Taylor, a 26-year-old emergency medical technician, was killed when police raided her home while executing a no-knock warrant on Mar. 13, 2020, in Louisville, Kentucky. Taylor wasn't the subject of the warrant and was sleeping when officers rammed through her door.
Attorney General Merrick Garland said in remarks announcing the federal charges that Taylor's Fourth Amendment rights against unreasonable searches and seizures were violated when Joshua Jaynes, Kyle Meany, and Kelly Goodlett sought a warrant to search Taylor's home "knowing that the officers lacked probable cause for the search."
“Among other things, the affidavit falsely claimed that officers had verified that the target of the alleged drug trafficking operation had received packages at Ms. Taylor's address. In fact, Defendants Jaynes and Goodlett knew that was not true.
We further allege that Defendants Jaynes and Meany knew the search warrant would be carried out by armed LMPD officers, and that conducting that search could create a dangerous situation for anyone who happened to be in Ms. Taylor's home.
As outlined in the charging documents, the officers who ultimately carried out the search at Ms. Taylor's apartment were not involved in the drafting of the warrant and were unaware of the false and misleading statements it contained.
When those officers executed the search warrant, Ms. Taylor was at home with another person who was in lawful possession of a handgun.
When officers broke down the door to Ms. Taylor's apartment, that person -- believing that intruders were breaking in -- immediately fired one shot, hitting the first officer at the door.

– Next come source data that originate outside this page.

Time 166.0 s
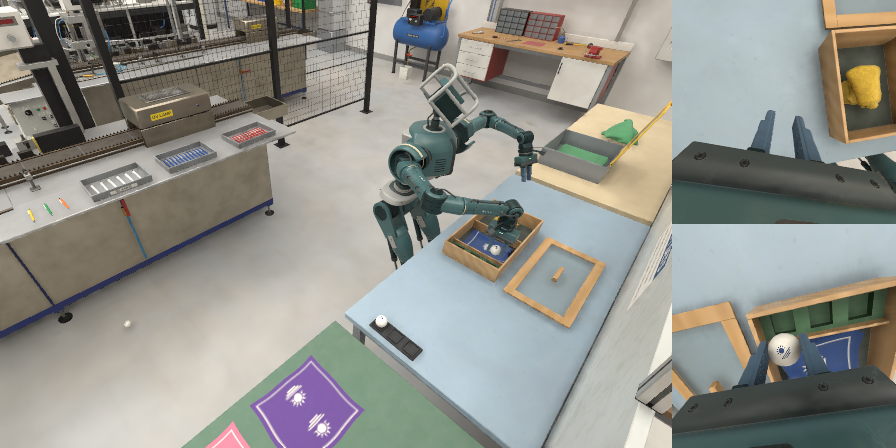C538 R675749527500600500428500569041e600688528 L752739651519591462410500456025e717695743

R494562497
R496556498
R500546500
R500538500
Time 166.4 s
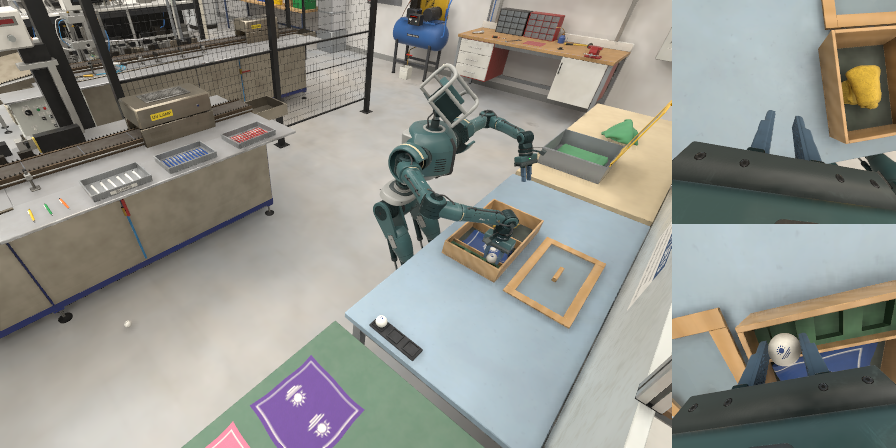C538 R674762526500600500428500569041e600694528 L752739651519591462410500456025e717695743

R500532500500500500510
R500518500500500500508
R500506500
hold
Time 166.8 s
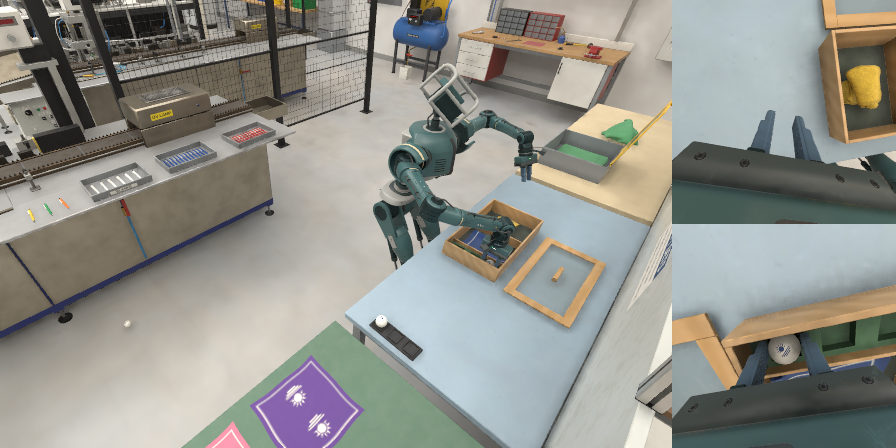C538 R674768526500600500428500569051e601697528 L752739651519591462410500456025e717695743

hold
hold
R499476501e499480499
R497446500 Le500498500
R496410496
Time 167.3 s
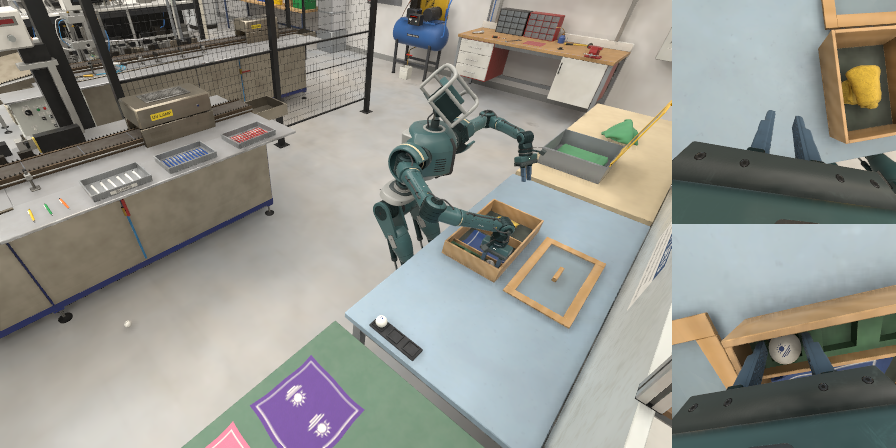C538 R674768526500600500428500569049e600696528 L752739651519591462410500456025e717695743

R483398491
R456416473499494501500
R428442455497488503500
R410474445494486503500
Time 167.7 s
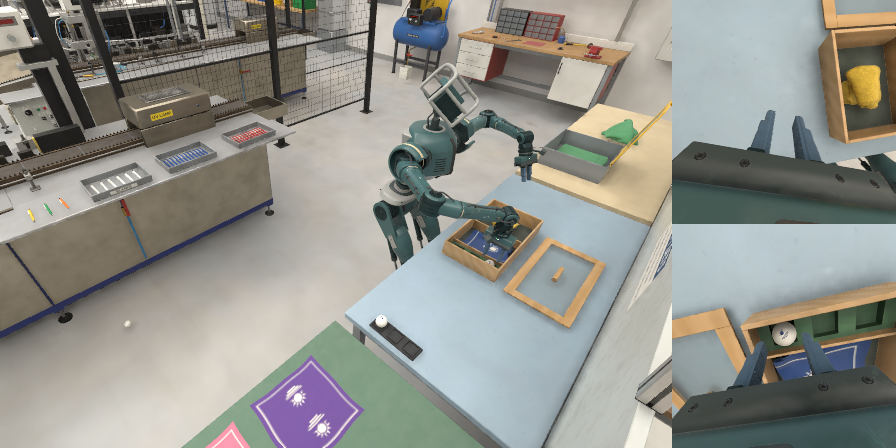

Two officers immediately fired a total of 22 shots into the apartment. One of those shots hit Ms. Taylor in the chest and killed her.
We allege that the defendants knew their actions in falsifying the affidavit could create a dangerous situation. And we allege these unlawful acts resulted in Ms. Taylor's death.
The charges announced today also allege that the officers responsible for falsifying the affidavit that led to the search took steps to cover up their unlawful conduct after Ms. Taylor was killed.
We allege that Defendants Jaynes and Goodlett conspired to knowingly falsify an investigative document that was created after Ms. Taylor's death.
We also allege that they conspired to mislead federal, state, and local authorities who were investigating the incident. For example, we allege that in May 2020, those two defendants met in a garage where they agreed to tell investigators a false story.
The indictment separately alleges that Defendant Meany lied to the FBI during its investigation of this matter.
Another indictment filed today alleges that after Ms. Taylor was shot, another LMPD officer, Defendant Brett Hankison, moved from the doorway to the side of her apartment and fired 10 more shots through a window and a sliding glass door, both of which were covered with blinds and curtains.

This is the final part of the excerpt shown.